INTERNATIONAL PAPER COMPANY
2009 INCENTIVE COMPENSATION PLAN
RESTRICTED STOCK UNIT AWARD AGREEMENT


The International Paper Company 2009 Incentive Compensation Plan (the “Plan”), provides for the award of restricted stock units (“RSU’s”), which are a derivative security based on shares of common stock of International Paper Company, a New York corporation (the “Company. The terms and provisions of the Plan are incorporated by reference herein.

For services performed for the International Paper group of companies by [NAME] (the "Employee"), it is hereby agreed between the Company and the Employee as follows:

1.    Definitions

The term “Share” or “Stock” as used in this Restricted Stock Unit Award Agreement shall mean a share of common stock, $1.00 par value, of International Paper Company.
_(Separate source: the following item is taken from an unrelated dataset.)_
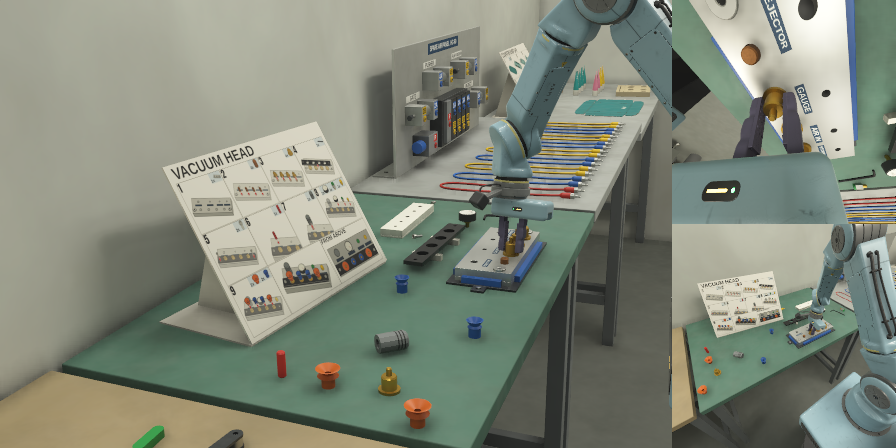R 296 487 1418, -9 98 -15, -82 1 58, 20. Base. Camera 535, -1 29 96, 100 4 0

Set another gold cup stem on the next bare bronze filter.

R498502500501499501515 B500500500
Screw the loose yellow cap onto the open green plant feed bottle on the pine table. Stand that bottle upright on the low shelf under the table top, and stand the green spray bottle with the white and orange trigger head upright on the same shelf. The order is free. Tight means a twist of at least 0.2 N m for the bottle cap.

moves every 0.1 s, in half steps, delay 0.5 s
The term “Restricted Stock Unit” or “RSU” under this Restricted Stock Unit Award Agreement shall mean a right to receive payment in cash based on the value of Company Stock on the last business day immediately preceding the date the RSU vests under Section 4.

2.
Compliance with Law and Regulations

It is the intention of the parties that this Restricted Stock Unit Award Agreement, and any securities issued pursuant to this Restricted Stock Unit Award Agreement, shall comply with all provisions of federal and applicable state securities laws.

3.
Award of Restricted Stock Units

Subject to the provisions of the Plan and this Restricted Stock Unit Award Agreement, the Company hereby awards and authorizes the issuance to Employee of [###] Restricted Stock Units. The Employee shall have no voting rights with regard to Restricted Stock Units. The Employee shall be eligible to receive dividends on the Restricted Stock Units to the extent dividends are paid by the Company to equity owners. All dividends paid on Restricted Stock Units shall be reinvested in additional Restricted Stock Units (which shall be subject to being earned by the Employee on the same basis as the original Restricted Stock Units). No award under this Plan, and no rights or interest herein, may be sold, transferred, pledged or assigned by the Employee, except at death by will or by the laws of descent and distribution. Restricted Stock Units shall be subject to forfeiture and cancellation pursuant to the provisions of the Plan and this Restricted Stock Unit Award Agreement.




4.
Method of Earning Restricted Stock Units and Removal of Restrictions

The restrictions on this Restricted Stock Unit Award shall be removed, and the award shall vest, pursuant to the following schedule:

[###] shares on [DATE]
            
(a)    Upon death of the Employee or the Employee's becoming disabled as such condition is determined in the sole discretion of the Committee, if earlier;

(b)     If Employee ceases to be an active employee of the Company prior to [INSERT VESTING DATE FROM ABOVE] for any reason other than death or disability as described above, all of the Restricted Shares under this Agreement shall be canceled and forfeited; or

(c)     Except as may be provided in a Change-in-Control Agreement between the Company and the Employee, upon a change in control of the Company, unless an award meeting the following requirements (the “Replacement Award”) is provided in substitution for this Restricted Stock Unit Award:
(i)
it relates to equity securities of the Company or its successor following the change in control or another entity that is affiliated with the Company or its successor following the change in control and such equity securities are publicly traded and registered under the Securities Exchange Act of 1934;
(ii)
it has a value at least equal to the value of this Restricted Stock Unit Award as of the date of the change in control as determined by the Committee;
(iii)
it does not contain any performance goals and only vests based on the Employee’s continued service with the Company or its successor following the change in control;
(iv)
its forfeiture provisions, transfer restrictions and any other restrictions lapse based upon the original vesting period of this Restricted Stock Unit Award; provided, however, that the restrictions on the Replacement Award will be removed, and the award will vest, if within two years after the effective date of the change in control, the Employee’s employment is terminated without Cause or the Employee resigns for Good Reason; and
(v)
its other terms and conditions are not less favorable to the Employee than the terms and conditions of this Restricted Stock Unit Award (including the provisions that would apply in the event of a subsequent change in control).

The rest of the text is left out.